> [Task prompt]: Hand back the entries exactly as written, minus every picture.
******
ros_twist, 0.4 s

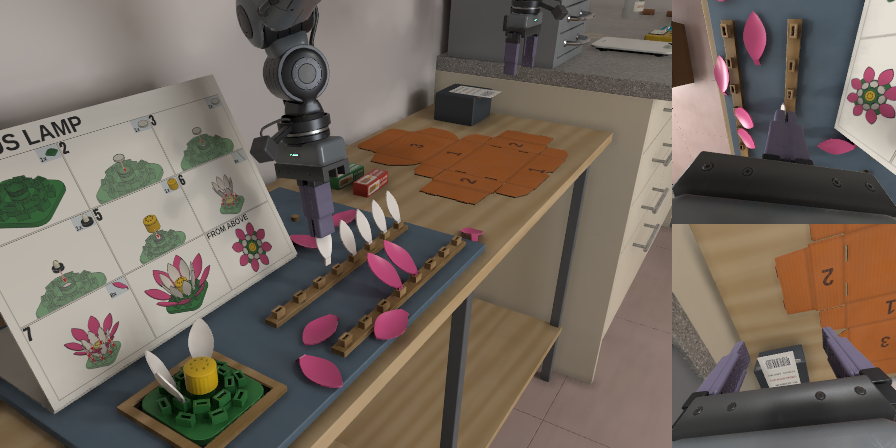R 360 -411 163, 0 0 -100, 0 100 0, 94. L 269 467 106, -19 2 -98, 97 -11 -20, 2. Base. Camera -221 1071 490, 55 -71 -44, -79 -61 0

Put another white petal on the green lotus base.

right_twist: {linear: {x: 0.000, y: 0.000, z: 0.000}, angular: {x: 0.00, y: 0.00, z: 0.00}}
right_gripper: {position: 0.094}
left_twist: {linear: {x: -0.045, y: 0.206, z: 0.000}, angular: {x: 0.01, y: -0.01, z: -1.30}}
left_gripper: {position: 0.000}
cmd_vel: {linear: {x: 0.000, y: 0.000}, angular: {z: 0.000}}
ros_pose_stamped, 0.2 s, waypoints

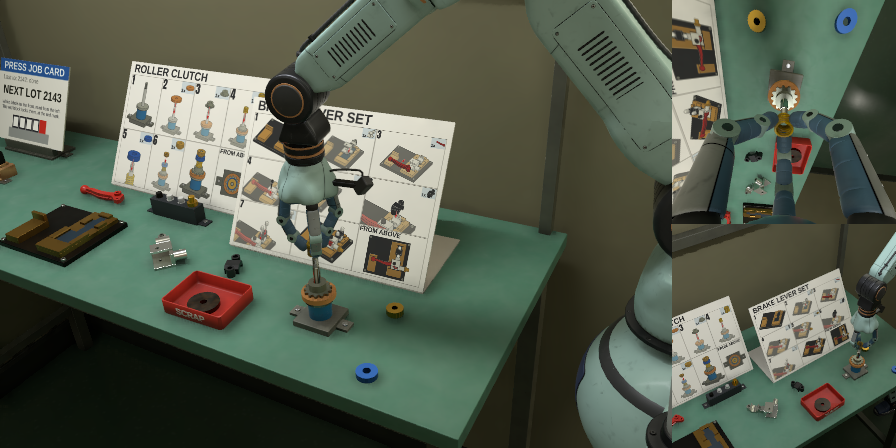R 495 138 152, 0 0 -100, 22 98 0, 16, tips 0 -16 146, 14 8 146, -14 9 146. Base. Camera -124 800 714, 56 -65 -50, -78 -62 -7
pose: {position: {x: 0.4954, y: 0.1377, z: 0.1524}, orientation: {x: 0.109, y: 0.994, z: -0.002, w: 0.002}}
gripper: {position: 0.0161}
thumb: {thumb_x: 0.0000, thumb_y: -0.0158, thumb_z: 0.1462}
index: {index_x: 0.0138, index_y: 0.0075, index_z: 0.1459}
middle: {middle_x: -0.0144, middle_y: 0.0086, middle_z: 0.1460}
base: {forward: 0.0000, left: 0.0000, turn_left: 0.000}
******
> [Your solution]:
ros_twist, 0.4 s

R 360 -411 163, 0 0 -100, 0 100 0, 94. L 269 467 106, -19 2 -98, 97 -11 -20, 2. Base. Camera -221 1071 490, 55 -71 -44, -79 -61 0

Put another white petal on the green lotus base.

right_twist: {linear: {x: 0.000, y: 0.000, z: 0.000}, angular: {x: 0.00, y: 0.00, z: 0.00}}
right_gripper: {position: 0.094}
left_twist: {linear: {x: -0.045, y: 0.206, z: 0.000}, angular: {x: 0.01, y: -0.01, z: -1.30}}
left_gripper: {position: 0.000}
cmd_vel: {linear: {x: 0.000, y: 0.000}, angular: {z: 0.000}}
ros_pose_stamped, 0.2 s, waypoints

R 495 138 152, 0 0 -100, 22 98 0, 16, tips 0 -16 146, 14 8 146, -14 9 146. Base. Camera -124 800 714, 56 -65 -50, -78 -62 -7
pose: {position: {x: 0.4954, y: 0.1377, z: 0.1524}, orientation: {x: 0.109, y: 0.994, z: -0.002, w: 0.002}}
gripper: {position: 0.0161}
thumb: {thumb_x: 0.0000, thumb_y: -0.0158, thumb_z: 0.1462}
index: {index_x: 0.0138, index_y: 0.0075, index_z: 0.1459}
middle: {middle_x: -0.0144, middle_y: 0.0086, middle_z: 0.1460}
base: {forward: 0.0000, left: 0.0000, turn_left: 0.000}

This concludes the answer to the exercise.